Numerous articles have demonstrated that the ATF family is a double-edged sword in tumours. ATFs usually form homodimers or heterodimers with their own family members or other transcription factor families to induce their effects in tumours and immunity, but they can also target cancer-related genes directly to transmit their signals. Scientists have discovered the role of ATF in the human immune system. Although research on tumour immunity is still incomplete, these findings provide a new direction for tumour immunotherapy.

Understanding the mechanism of ATF in tumours provides new targets for tumour treatment. For example, researchers used an anti-ATF1 single-chain antibody fragment to inhibit the tumourigenicity and metastasis of melanoma, an example of how anti-ATF antibodies can repress tumour progression. However, ATFs seem to have opposite effects different cancers. Therefore, the function of ATFs in different tumours is an important issue that needs to be further studied.

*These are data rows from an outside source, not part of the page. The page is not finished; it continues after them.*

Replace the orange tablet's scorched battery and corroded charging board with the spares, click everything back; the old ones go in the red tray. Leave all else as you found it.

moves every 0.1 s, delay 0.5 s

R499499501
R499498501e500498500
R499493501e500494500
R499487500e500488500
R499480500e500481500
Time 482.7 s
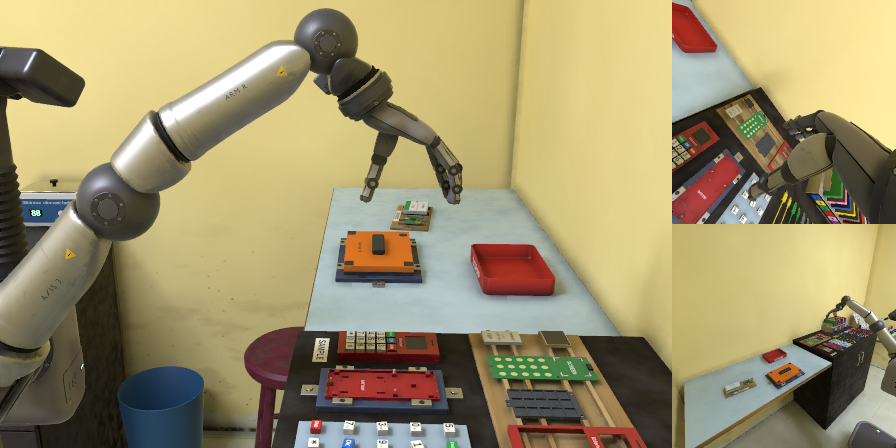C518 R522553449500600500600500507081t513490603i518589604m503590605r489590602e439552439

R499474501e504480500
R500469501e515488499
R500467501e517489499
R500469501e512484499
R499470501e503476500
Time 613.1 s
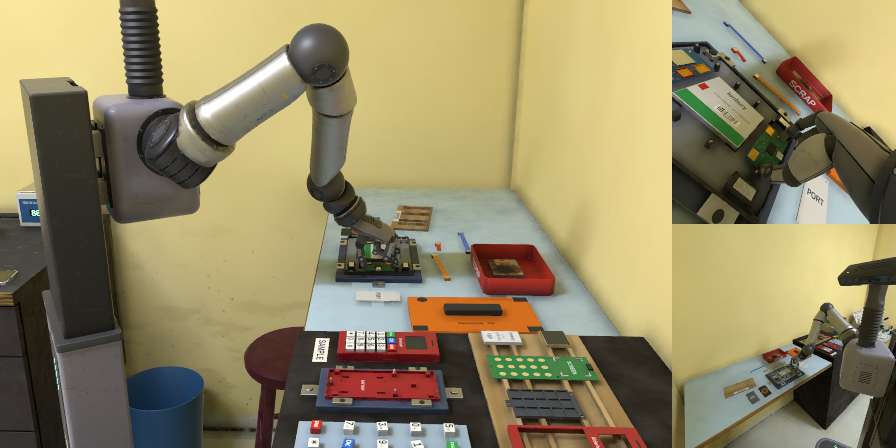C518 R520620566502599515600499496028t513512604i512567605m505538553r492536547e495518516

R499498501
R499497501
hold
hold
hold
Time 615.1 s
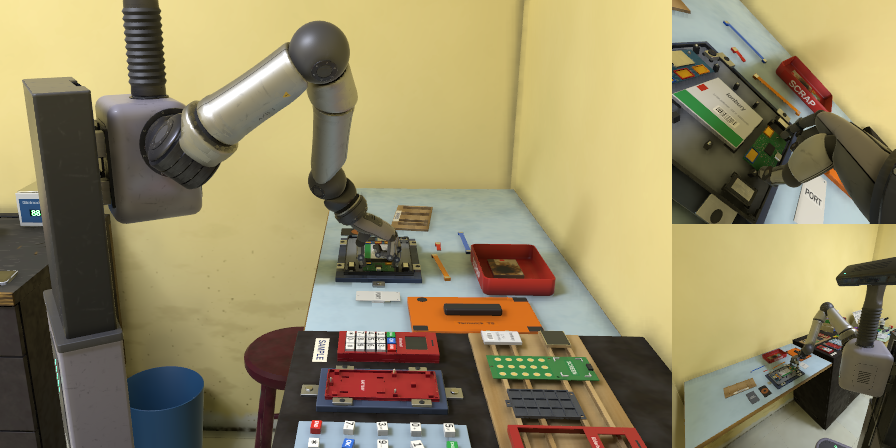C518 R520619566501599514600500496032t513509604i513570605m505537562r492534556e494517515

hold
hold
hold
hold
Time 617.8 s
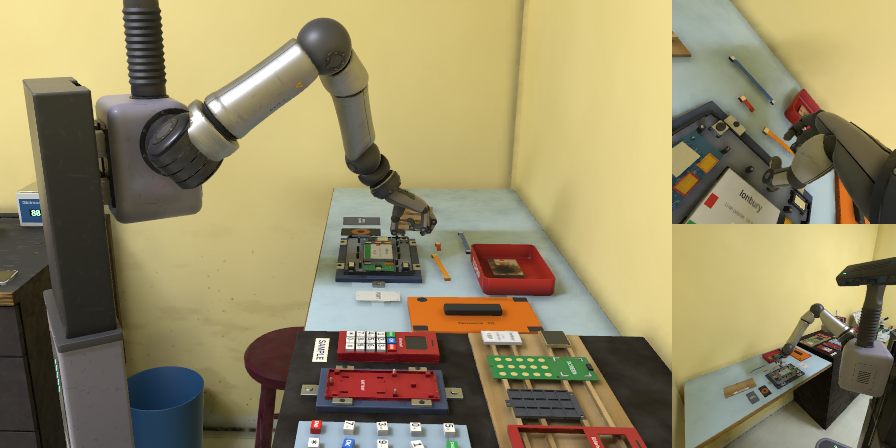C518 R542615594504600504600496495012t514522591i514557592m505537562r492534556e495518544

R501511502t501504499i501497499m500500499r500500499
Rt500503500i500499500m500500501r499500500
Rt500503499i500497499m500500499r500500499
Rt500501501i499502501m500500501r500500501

Consistent with the abovementioned findings, ATFs exert opposite effects on the expression of many cytokines in different immune cells. The most notable is the emerging role of ATF3 in immune escape, as targeting ATF3 may help patients who are resistant to PD1 immunotherapy.

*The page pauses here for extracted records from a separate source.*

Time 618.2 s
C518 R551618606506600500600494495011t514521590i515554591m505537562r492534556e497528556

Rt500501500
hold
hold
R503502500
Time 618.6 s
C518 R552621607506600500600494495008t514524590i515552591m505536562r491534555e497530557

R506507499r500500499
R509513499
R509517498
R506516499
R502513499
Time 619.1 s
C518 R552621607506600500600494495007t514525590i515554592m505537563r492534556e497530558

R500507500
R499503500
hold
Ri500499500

Given that ATFs are essential for host defence immunity and cancer progression, a more detailed understanding of how ATFs regulate immunity and oncogenic signalling pathways may make ATFs attractive targets in the multidisciplinary treatment of cancer and immunotherapy.

Conclusion

Collectively, ATFs have a powerful transcriptional regulation function, and they can regulate gene transcription directly or mediate distant gene expression independently or by forming homodimers or heterodimers. During tumourigenesis, cell homeostasis is disrupted, thereby regulating the generation of ATFs. Tumourigenic ATFs activate multiple signalling pathways related to cell proliferation, EMT, apoptosis, autophagy, ECM remodelling, angiogenesis, and immune response, promoting cancer progression. However, ATFs can also inhibit the progression of tumours via different signalling pathways. Therefore, targeting ATFs may represent a new strategy for cancer treatment.

Conflict of interests

The authors delcare no conflicts in this work.